ボーン・ゴーレムが残った腕を振り上げている。
ルクスンはラウンドシールドで攻撃を外側へ流した。
「これで終わりだ!」
魔力を帯びたメイスを、亀裂の中心へ叩き込む。
胴体が砕けた。
二体目のボーン・ゴーレムも、魔力を失って骨の山へ戻る。
◇
地下室に静寂が訪れた。
ルクスンはメイスを肩へ担ぎ、崩れた二体を見下ろす。
「よし。今回は記憶どおりだった」
「思ったより余裕がありましたね」
オトフリートが骨の山を調べる。
「こいつらは入口の番人だからな。単体なら、いまの僕たちが正面から倒せる相手だ。二体同時に囲まれれば危ないけど、階段で一体ずつ相手にすれば問題ない」
「先ほど肩を殴られていた」
ノクティアが指摘する。
「治ったから問題ない」
「治したのは私です」
ゼフィーリアが訂正した。
「ありがとうございます!」
妖姫殺しが、ひとりでに鞘から抜ける。
「妾の出番はなかったのか?」
「今回はメイスの方が適していた。お前はメデューサ戦まで温存」
「妾も戦いたいのじゃ!」
「自分で飛べるようになったばかりだろ。骨の間に刺さって抜けなくなったらどうする」
「その程度の失態はせぬ!」
「壁に刺さったのは昨日だぞ」
「いつまで言うのじゃ!」
ゼフィーリアが床へ散らばった骨の一つを拾い上げる。
「人間の骨です」
ルクスンの笑みが消えた。
卓上では、ただのモンスターデータだった。
しかし現実のボーン・ゴーレムは、実在した人間や獣の遺骨を材料に造られている。
「古代王国の魔術師にとっては、これも材料だったんだろうな」
オトフリートは骨を元の場所へ戻した。
「報告書には記載しておきましょう」
ルクスンは松明を掲げ、部屋の奥へ続く通路を照らした。
「次はオブシディアン・ドッグだ。

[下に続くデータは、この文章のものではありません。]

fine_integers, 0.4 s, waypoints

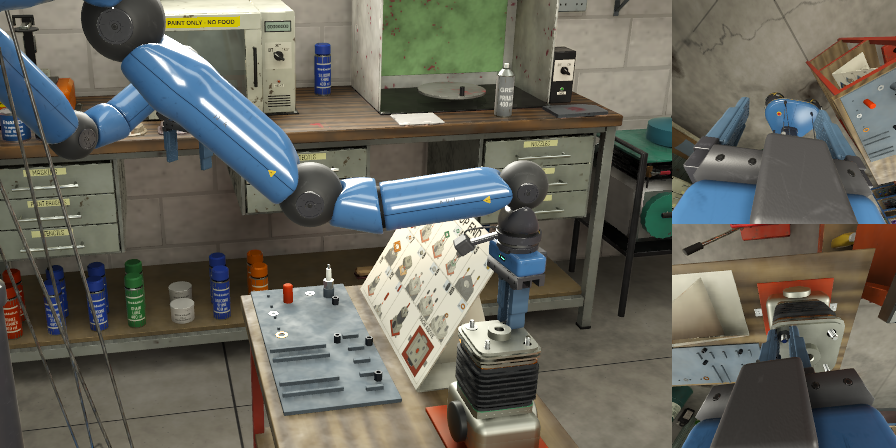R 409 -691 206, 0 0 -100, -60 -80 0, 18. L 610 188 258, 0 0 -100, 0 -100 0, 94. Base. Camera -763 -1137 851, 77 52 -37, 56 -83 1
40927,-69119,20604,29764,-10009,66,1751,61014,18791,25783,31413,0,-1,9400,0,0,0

見た目は黒い犬の彫像だけど、魔力を持った番犬だ。詳しい戦い方は、実物を確認してから決める」
「以前の知識を、そのまま信じないのですね」
「知っているつもりが一番危ないからな」
一行は骨の山を越え、奥の通路へ入った。
松明の光が、黒く滑らかなものを照らす。
通路の先に、一匹の犬が座っていた。
光を受けた身体は、磨き上げられた黒曜石のように輝いている。
ただの彫像にしか見えない。
しかし、ルクスンのセンス・マジックは、その内部から明確な魔力を感じ取っていた。
黒曜石の犬が目を開く。
赤い光が、暗闇の中で二つ灯った。